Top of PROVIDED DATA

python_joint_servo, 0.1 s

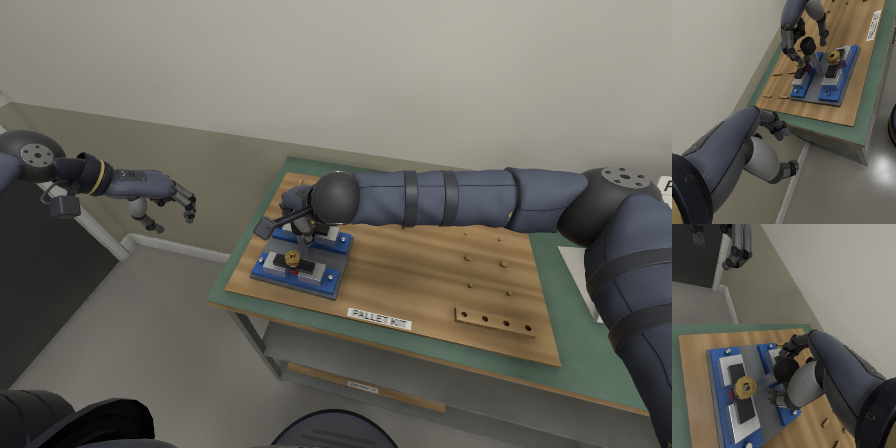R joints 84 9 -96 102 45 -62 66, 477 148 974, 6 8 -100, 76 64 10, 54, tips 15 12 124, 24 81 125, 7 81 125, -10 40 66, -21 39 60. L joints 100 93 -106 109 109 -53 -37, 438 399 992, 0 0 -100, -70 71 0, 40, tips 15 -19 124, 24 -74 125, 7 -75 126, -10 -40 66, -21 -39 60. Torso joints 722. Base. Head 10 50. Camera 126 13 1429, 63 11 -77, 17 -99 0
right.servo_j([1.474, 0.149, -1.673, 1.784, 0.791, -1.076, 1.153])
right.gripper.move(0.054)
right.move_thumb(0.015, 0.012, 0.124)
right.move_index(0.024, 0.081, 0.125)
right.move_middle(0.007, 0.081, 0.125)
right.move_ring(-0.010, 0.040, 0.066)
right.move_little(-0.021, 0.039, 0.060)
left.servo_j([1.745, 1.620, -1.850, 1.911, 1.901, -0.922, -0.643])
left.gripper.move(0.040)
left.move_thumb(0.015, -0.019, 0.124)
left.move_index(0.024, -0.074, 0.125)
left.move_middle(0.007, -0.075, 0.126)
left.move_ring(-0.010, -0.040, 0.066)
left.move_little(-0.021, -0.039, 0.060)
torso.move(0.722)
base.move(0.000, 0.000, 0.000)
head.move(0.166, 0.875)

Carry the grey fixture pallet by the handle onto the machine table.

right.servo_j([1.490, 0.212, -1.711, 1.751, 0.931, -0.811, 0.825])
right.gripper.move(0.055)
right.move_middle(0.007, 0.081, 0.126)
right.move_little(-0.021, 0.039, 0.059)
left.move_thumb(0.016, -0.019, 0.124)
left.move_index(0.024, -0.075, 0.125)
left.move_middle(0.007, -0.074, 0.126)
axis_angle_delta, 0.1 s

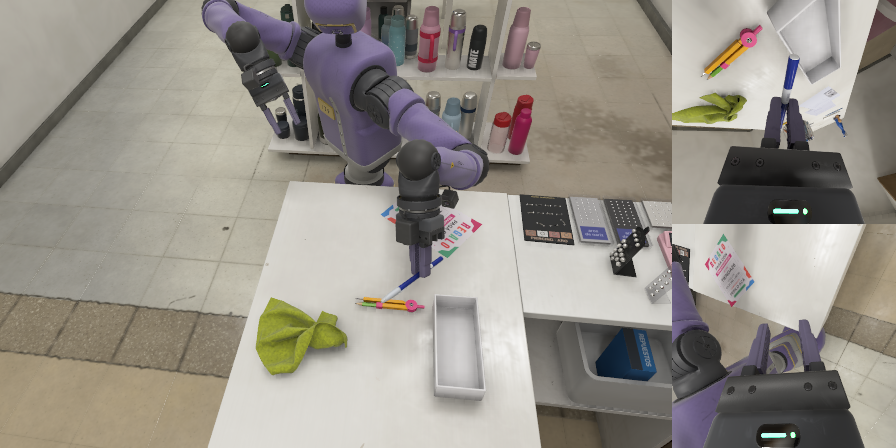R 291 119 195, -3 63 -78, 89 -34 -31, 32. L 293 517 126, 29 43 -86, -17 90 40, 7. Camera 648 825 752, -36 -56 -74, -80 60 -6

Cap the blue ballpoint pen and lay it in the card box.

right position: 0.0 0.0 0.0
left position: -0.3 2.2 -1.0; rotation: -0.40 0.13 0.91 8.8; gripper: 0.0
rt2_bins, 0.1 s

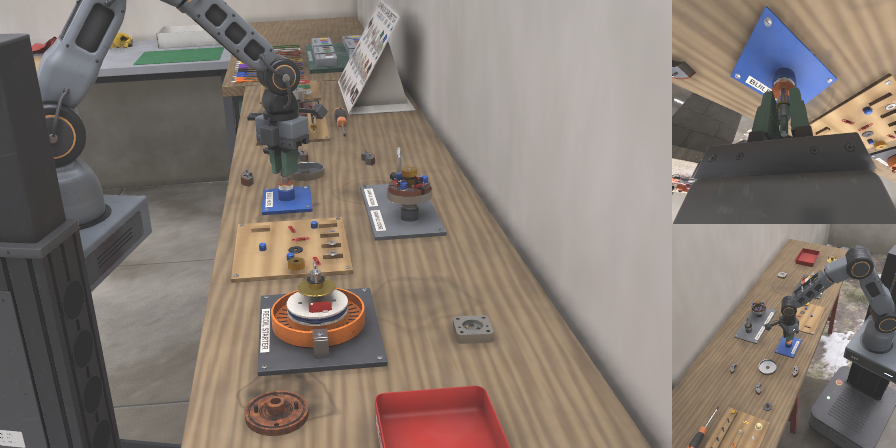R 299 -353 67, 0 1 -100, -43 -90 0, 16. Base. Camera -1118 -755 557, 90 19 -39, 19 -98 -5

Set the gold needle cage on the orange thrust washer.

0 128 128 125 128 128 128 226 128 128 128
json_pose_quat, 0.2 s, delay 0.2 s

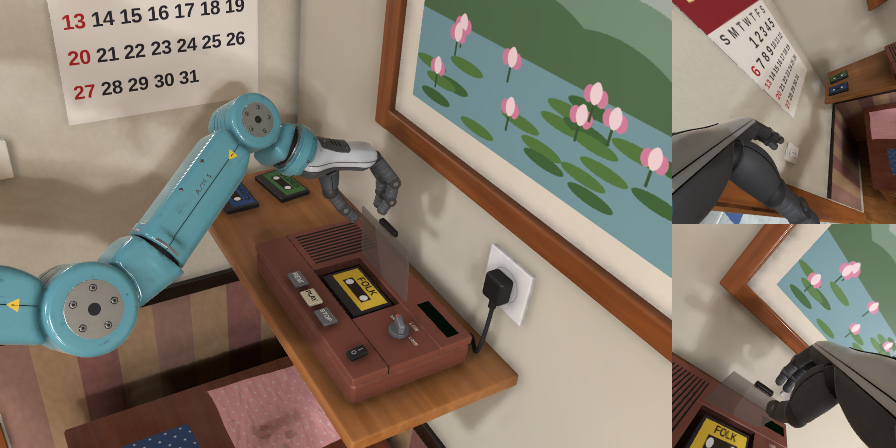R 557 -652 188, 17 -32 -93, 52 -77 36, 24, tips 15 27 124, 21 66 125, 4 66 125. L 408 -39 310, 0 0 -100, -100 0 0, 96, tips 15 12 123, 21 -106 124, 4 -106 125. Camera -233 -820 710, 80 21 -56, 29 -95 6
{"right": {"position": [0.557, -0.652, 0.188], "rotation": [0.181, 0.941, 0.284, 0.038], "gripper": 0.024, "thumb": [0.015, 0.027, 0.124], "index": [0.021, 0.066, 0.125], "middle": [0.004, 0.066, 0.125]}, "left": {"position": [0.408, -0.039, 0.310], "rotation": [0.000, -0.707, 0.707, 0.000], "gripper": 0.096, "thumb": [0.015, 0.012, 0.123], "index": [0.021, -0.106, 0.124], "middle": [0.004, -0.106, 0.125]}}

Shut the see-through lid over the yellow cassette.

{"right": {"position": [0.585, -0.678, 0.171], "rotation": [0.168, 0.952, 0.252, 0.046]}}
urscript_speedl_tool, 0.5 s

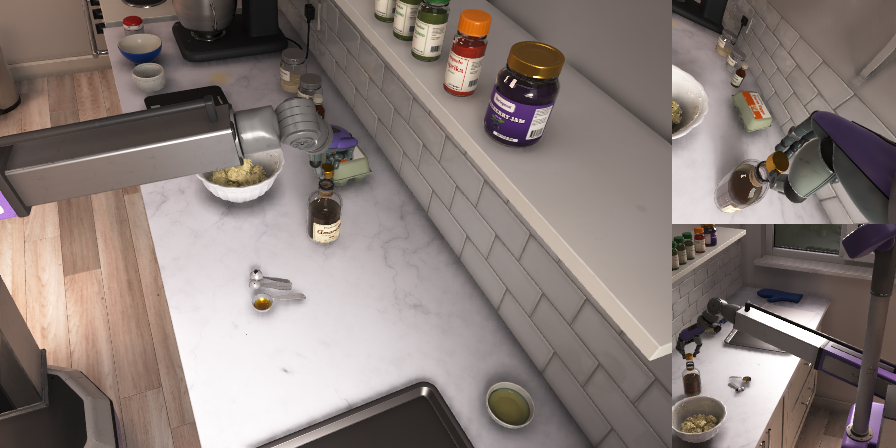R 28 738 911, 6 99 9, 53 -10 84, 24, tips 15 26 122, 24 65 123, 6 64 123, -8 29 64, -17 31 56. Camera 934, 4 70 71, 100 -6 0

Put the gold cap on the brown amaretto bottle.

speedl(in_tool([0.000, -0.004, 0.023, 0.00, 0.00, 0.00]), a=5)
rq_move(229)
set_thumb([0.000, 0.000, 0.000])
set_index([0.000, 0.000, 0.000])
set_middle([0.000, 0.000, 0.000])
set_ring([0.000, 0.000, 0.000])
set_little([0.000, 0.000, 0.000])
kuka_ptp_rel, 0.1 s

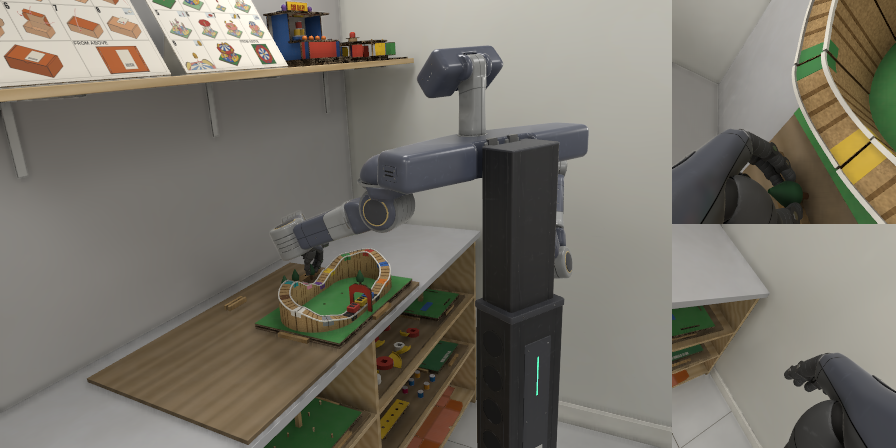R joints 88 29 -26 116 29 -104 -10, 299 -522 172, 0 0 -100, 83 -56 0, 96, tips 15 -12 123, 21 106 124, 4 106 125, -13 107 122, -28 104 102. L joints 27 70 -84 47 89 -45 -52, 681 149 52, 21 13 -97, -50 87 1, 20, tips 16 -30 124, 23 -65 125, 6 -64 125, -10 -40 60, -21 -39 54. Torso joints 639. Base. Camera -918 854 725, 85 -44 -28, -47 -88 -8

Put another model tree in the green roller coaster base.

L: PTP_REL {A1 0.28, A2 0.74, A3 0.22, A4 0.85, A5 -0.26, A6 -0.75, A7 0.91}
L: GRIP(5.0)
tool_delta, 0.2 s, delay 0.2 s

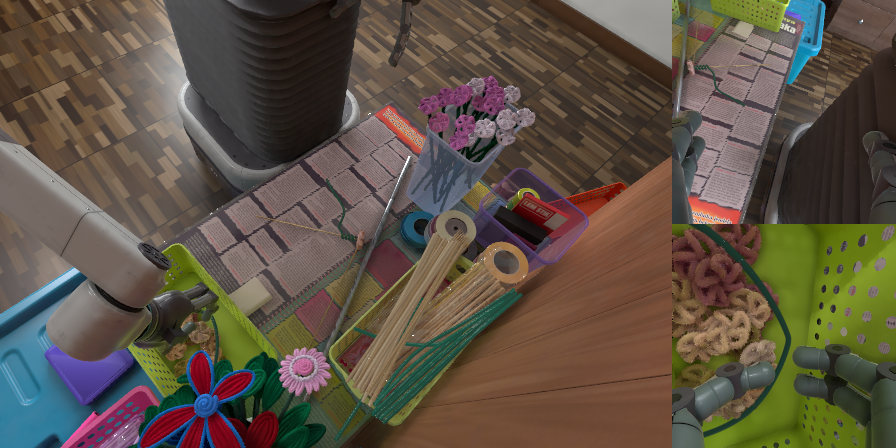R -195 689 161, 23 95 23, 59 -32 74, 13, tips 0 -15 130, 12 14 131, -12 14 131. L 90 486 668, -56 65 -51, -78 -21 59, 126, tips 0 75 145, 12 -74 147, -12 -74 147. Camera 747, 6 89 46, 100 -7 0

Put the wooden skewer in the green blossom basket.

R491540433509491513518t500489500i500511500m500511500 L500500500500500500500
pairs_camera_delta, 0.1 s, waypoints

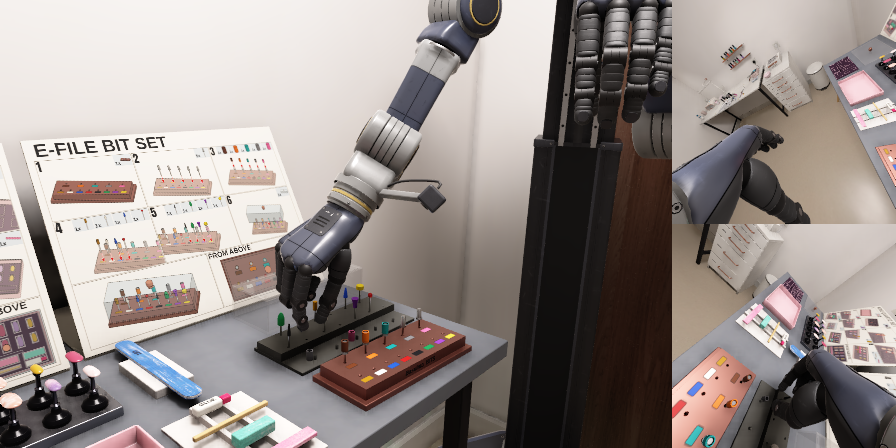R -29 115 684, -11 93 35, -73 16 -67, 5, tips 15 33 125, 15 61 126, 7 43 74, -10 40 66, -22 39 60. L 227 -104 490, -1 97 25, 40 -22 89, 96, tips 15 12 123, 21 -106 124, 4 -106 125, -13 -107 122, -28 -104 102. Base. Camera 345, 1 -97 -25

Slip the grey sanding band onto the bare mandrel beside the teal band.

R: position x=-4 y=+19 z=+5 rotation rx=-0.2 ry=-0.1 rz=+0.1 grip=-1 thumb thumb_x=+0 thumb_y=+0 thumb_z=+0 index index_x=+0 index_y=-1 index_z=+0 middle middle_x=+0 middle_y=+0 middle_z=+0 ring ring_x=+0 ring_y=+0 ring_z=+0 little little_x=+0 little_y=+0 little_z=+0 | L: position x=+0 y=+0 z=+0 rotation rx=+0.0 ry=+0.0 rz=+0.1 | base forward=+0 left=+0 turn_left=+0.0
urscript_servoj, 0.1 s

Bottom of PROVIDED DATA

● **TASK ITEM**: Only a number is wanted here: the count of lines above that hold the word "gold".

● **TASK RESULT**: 2